23Au sein d’un tel mode d’organisation, les différentiations discriminatoires, telles que la hiérarchie des places, les jugements collectivement ou individuellement intériorisés concernant valeur et rang, etc., sont de nature systémique, c’est-à-dire que, sans elles, la logique d’ensemble du système s’effondre. Je citerai deux exemples, parmi d’autres possibles, qui caractérisent des discriminations systémiques capitalistes : (a) tandis qu’un nombre limité de prolétaires peut souhaiter devenir capitaliste et en être vraiment capable, l’ensemble de la classe ouvrière ne peut devenir capitaliste sans que l’on quitte la logique du capitalisme même (Cohen, 1988) ; (b) on peut démontrer qu’une concurrence parfaitement juste ne peut remplir sa fonction sociale de mécanisme de sélection – en d’autres termes, seule une concurrence qui est de manière inhérente biaisée et déséquilibrée peut faire fonctionner les incitations du marché (Arnsperger et De Villé, 2002).
24Cette logique d’ensemble du système économique (domination/conquête) et les différentiations discriminantes qu’elle implique ont varié selon les époques historiques, mais elles possèdent néanmoins une fonctionnalité existentielle constante qui, insérée dans une succession de modalités historiques, produit ce qui apparaît comme une « trajectoire civilisationnelle ». Cette thèse serait trop longue à développer ici : la fonctionnalité existentielle à laquelle je fais allusion fait référence à une expansion possessive en tant que refus fantasmatique (au niveau individuel et/ou collectif) de la finitude mortelle (cf. par exemple Becker, 1974 ; Brown, 1958). Envisagé sous cet angle, le système économique est un mécanisme complexe de (re-)distribution interpersonnelle des finitudes existentielles. En Occident, ce mécanisme a pris la forme capitaliste de règles visant à permettre – à tous en principe, à une minorité en pratique – de concourir individuellement pour repousser le plus loin possible les bornes matériellement (et donc aussi symboliquement) repérables de la finitude (Wallerstein, 1983).

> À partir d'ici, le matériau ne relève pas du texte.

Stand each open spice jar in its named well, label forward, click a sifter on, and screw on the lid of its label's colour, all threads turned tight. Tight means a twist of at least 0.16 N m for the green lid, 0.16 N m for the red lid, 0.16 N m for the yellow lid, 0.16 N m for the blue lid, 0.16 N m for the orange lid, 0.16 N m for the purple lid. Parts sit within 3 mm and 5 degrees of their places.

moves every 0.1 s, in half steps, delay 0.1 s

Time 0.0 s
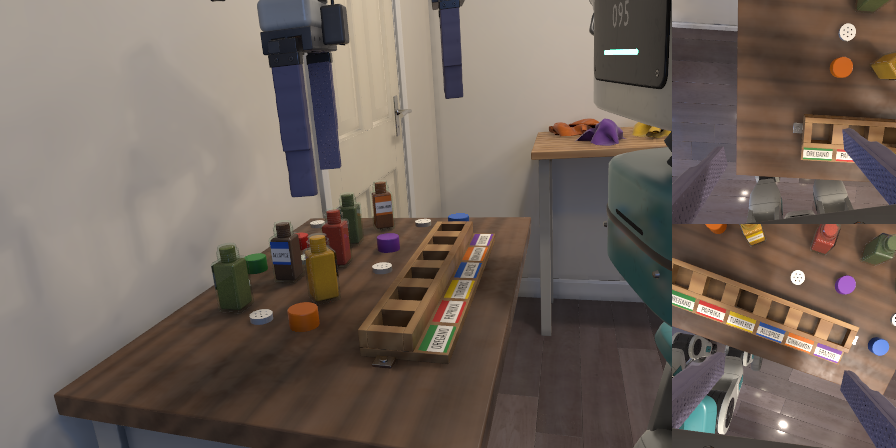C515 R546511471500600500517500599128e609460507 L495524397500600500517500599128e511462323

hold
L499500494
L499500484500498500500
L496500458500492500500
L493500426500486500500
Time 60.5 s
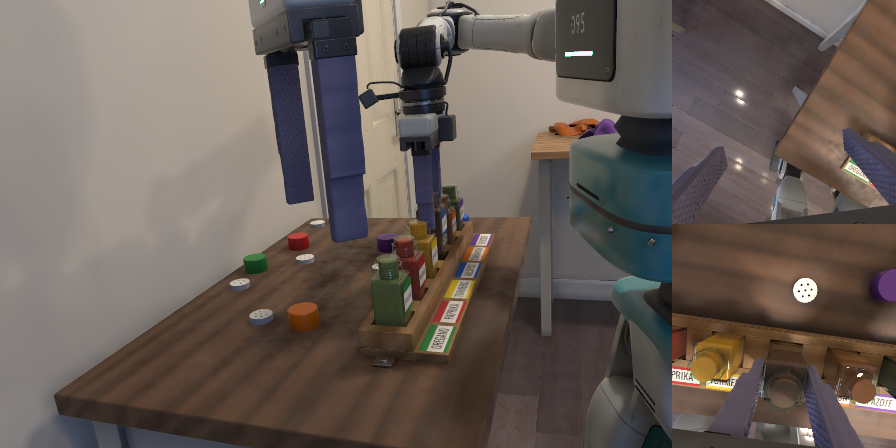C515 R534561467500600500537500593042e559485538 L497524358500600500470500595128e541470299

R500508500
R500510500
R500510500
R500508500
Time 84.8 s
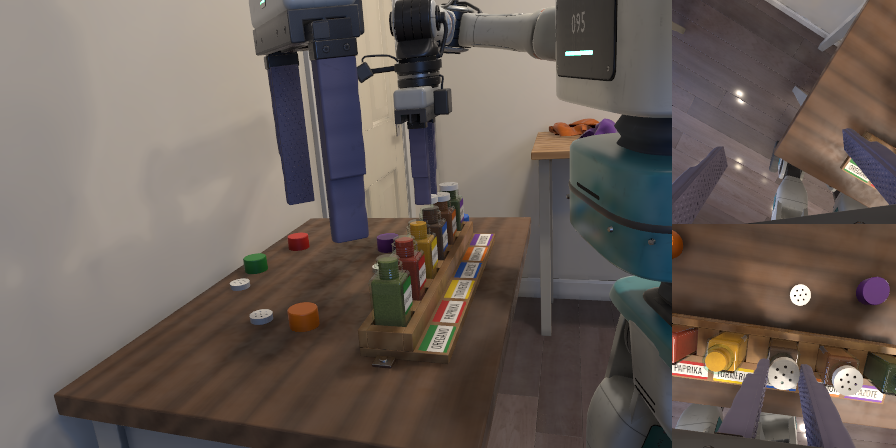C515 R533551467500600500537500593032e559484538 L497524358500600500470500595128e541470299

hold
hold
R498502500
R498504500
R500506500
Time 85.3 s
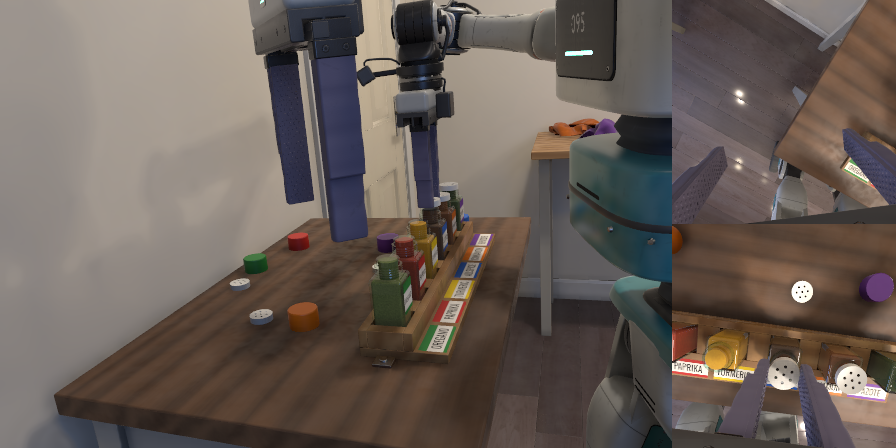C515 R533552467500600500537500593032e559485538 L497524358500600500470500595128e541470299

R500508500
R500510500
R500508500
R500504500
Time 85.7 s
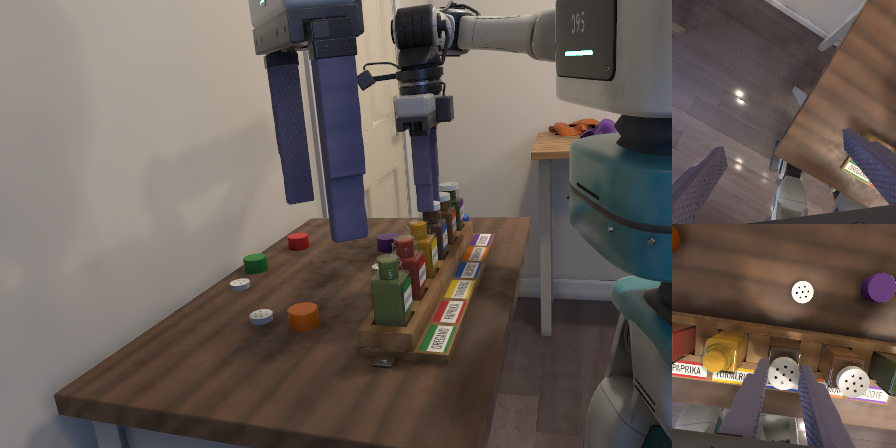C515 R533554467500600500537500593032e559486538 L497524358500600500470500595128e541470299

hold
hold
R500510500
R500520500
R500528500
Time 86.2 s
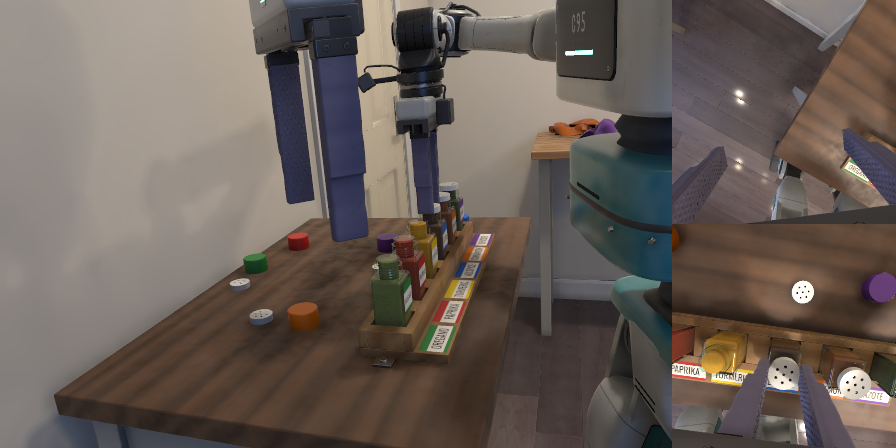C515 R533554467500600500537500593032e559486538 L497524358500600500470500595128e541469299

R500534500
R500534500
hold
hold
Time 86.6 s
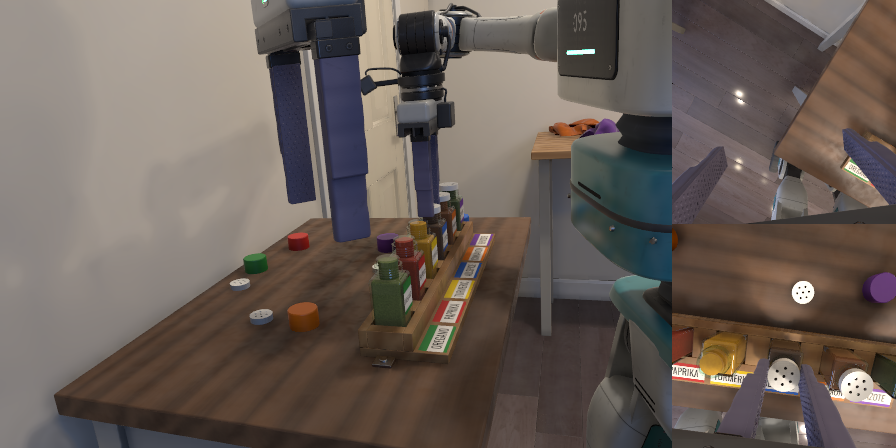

25Cette dynamique de (re-)distribution interpersonnelle des finitudes se fonde sur deux instruments principaux : la ruse et la force, qui vont souvent de pair. Par la ruse, on fait passer l’extraction de surplus pour une opération d’« échange » mutuellement avantageux – ce qui implique que l’alternative à l’échange soit ou bien la menace de la force brutale, ou bien la menace de l’exclusion symbolique de la partie qui refuse de participer à l’« échange ». Par la force, on extrait un surplus sans faire appel à la rhétorique de l’avantage mutuel. Dans un cas comme dans l’autre, la (re)distribution interpersonnelle des finitudes s’opère sous la forme d’un transfert forcé, qui à la fois repose sur les discriminations systémiques et tend à les perpétuer (Amin, 1973). Les seuls individus qui parviennent à se libérer d’un tel échange forcé sont ceux qui sont capables de passer, d’une certaine façon, du « bon côté » de la discrimination (l’ouvrier qui devient capitaliste, le petit paysan qui devient un acteur important de l’industrie agroalimentaire) sans, pourtant, en modifier le caractère systémique.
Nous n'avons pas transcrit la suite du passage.